In nowadays' market conditions in the chemical industry, multi-product facilities, either multi-purpose batch processes or continuous processes operated in production campaigns, become more and more common. Hence, the operation of these processes does not only require optimal stationary but also optimal dynamic modes of operation. Dynamic optimization is considered a powerful tool to determine optimal control trajectories. However, the application of this method is bothered by the very high computational times in case of considering realistic models of compelte chemical plants. Therefore, besides continuing algorithmic improvement, parallel computing strategies have to be exploited. Such parallelisation strategies are presented in this contribution. Three examples of very different problem sizes are discussed. The speedup for the largest example even obtains a value close to the theoretical limit of the parallelization approach..

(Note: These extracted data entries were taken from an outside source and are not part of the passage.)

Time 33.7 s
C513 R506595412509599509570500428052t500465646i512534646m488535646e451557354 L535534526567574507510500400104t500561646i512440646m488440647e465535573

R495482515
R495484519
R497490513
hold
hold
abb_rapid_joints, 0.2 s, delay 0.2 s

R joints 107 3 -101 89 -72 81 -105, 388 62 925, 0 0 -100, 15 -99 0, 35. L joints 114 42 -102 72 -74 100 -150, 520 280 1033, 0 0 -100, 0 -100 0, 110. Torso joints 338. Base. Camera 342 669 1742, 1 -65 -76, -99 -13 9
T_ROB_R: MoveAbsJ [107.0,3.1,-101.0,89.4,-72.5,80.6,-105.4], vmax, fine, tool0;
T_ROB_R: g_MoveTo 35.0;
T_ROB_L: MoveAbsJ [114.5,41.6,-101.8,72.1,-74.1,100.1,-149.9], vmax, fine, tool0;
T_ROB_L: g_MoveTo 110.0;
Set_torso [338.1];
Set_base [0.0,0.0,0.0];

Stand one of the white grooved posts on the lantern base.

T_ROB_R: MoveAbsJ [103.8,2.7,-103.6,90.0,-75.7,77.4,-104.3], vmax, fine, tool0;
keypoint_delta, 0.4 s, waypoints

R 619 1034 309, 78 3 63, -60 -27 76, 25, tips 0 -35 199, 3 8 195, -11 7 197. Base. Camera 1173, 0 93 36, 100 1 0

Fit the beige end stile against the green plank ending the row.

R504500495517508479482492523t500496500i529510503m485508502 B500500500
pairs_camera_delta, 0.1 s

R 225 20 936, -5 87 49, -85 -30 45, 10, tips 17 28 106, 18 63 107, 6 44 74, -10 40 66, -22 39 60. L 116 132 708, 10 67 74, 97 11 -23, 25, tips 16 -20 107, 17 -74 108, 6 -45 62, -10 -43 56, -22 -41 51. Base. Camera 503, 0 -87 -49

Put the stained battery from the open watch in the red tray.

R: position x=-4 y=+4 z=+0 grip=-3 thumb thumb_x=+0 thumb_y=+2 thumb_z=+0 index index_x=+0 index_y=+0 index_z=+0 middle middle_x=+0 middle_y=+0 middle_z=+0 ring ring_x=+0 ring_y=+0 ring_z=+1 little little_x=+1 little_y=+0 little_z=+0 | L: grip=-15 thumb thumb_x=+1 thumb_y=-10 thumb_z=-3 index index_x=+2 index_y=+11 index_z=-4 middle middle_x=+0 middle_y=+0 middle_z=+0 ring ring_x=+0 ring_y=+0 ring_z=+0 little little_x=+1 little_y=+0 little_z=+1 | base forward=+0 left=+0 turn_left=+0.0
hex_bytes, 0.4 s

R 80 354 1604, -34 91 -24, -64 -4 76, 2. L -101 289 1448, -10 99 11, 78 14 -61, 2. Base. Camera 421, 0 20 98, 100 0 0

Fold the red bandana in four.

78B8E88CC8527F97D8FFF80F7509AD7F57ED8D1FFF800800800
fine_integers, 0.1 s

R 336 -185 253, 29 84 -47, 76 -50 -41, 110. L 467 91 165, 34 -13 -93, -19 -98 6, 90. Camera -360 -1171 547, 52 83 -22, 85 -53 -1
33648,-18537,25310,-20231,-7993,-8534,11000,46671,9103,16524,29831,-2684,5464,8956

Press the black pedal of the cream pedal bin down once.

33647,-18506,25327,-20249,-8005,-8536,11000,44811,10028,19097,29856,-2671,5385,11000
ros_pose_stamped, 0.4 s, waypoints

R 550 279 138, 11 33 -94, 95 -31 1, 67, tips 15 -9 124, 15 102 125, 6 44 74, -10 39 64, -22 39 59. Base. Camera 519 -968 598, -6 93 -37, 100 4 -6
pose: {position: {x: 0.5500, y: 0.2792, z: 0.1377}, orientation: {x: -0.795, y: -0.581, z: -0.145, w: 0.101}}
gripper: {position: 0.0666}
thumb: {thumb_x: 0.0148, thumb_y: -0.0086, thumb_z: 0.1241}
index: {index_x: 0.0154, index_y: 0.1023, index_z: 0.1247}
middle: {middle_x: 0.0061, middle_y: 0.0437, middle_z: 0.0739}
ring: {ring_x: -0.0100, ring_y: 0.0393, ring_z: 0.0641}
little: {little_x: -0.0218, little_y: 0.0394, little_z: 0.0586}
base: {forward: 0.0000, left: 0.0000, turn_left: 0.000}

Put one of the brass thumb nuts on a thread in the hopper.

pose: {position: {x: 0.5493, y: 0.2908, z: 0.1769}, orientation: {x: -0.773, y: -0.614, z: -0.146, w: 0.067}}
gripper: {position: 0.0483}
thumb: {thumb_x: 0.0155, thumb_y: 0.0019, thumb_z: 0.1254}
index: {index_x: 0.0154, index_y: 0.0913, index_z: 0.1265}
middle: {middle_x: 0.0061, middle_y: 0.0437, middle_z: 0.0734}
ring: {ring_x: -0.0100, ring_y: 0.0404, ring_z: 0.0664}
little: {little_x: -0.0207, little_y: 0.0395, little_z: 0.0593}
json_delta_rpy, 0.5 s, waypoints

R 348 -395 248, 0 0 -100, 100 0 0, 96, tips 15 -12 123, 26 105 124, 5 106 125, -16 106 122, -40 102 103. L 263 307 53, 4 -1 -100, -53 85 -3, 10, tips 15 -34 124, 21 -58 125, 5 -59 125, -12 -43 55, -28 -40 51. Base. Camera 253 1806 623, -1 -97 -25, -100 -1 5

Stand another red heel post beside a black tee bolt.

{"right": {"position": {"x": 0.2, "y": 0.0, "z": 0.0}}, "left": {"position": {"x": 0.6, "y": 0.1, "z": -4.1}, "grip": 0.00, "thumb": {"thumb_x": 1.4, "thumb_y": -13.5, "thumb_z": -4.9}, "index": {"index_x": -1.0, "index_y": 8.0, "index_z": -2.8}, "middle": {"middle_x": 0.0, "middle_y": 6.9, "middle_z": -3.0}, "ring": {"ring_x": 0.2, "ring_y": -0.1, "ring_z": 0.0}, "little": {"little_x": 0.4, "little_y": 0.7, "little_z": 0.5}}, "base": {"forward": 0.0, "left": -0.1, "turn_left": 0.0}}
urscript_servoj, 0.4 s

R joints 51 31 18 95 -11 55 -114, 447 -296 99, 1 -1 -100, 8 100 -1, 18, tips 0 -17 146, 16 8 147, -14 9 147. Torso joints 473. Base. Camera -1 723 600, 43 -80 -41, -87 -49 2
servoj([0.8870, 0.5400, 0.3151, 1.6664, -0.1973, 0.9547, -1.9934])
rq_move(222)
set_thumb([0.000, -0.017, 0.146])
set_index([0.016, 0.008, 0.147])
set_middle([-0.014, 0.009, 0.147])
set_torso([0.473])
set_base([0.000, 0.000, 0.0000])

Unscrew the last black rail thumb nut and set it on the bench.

Dynamic optimization can be considered as a powerful tool, where most applications are more or less time-critical. In particular, the applicability of real-time implementations strongly depends on the computational times until the solution to the dynamic optimization problem is obtained. Applying the sequential approach, the infinite dimensional optimization problem is transformed into a finite dimensional optimization problem by means of an appropriate discretization, where the computation of the corresponding gradients, also termed sensitivities, of the latter optimization problem results in the largest part of computational times. Thus, the numerical integration of the combined state and sensitivity equation system represents the largest portion of computational effort. Nowadays' developments in computer hardware are not directed towards faster serial performance, but towards parallel computers. Hence, further reductions in computational times can only be accomplished if parallel computing is accounted for. Keeping and Pantelides (1998) and Zhu and Petzold (1999) have exploited BDF-type numerical integration routines in order to allow for distributed memory parallelization. Schlegel et al. (2004) have extended the linear-implicit extrapolation routine LIMEX in order to allow for the solution of sensitivity equation systems. The parallel implementation of this sensitivity integration algorithm is described in this work. As the greatest part of the arising computational effort is due to the sensitivity equation system, the parallelization as suggested in this work focuses on the additional computational effort due to the sensitivity equation system.

Three different parallelization strategies are assessed, where the extent to which information is communicated increases.

Distributed sensitivities (DS): The simplest approach for parallelization is the distributed computation of sensitivities, since the sensitivity equations are independent of each other and only dependent on the state system. All processes are assigned an equal number of sensitivity equation systems. This approach is very simple and requires communication only once per sensitivity integration. All processes have to perform the state integration, the computation of the Jacobians and the LU decomposition.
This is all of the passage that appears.